Lead-free piezoelectric crystals grown by the micro-pulling down technique in the BaTiO3–CaTiO3–BaZrO3 system

Abstract

BaTiO₃-based crystal fibres with mm-sized grains were grown by the micro-pulling down technique from the BaTiO₃–CaTiO₃–BaZrO₃ solid solution with pulling velocities of about 6, 9 and 15 mm h⁻¹. The natural growth direction was identified as (001)_pc. For the pulling velocities of about 15 mm h⁻¹ and 9 mm h⁻¹, effective partition coefficients have been calculated from Castaing micro-probe measurements, and gave, respectively, 1.3 and 2 for Zr, and 0.95 and 0.9 for Ca.
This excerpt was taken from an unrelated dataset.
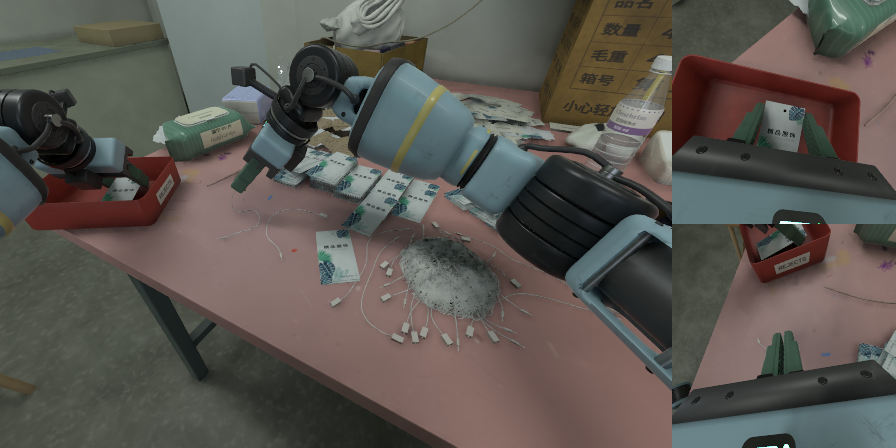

Laser-induced breakdown spectroscopy measurements reveal a strong inhomogeneity and variations of Zr contents while Ca contents show an opposite variation trend with a more steady distribution. Coexistence of two crystallized perovskite solid solutions is suggested. Most efficient polycrystals with mm-sized grains and 0.5 mol% Zr and 11 mol% Ca as average contents exhibit Curie temperatures higher than 113 °C, electromechanical coupling factors k_t up to 41% and piezoelectric charge coefficients d₃₃ up to 242 pC N⁻¹ at room temperature. These values are similar to piezoelectric coefficients reported in the literature for oriented flux-grown single crystals with close compositions. Both chemical and physical results obtained in the BCTZ system make the μ-PD technique a promising way to improve the piezoelectric response of lead-free solid solution-based single crystals.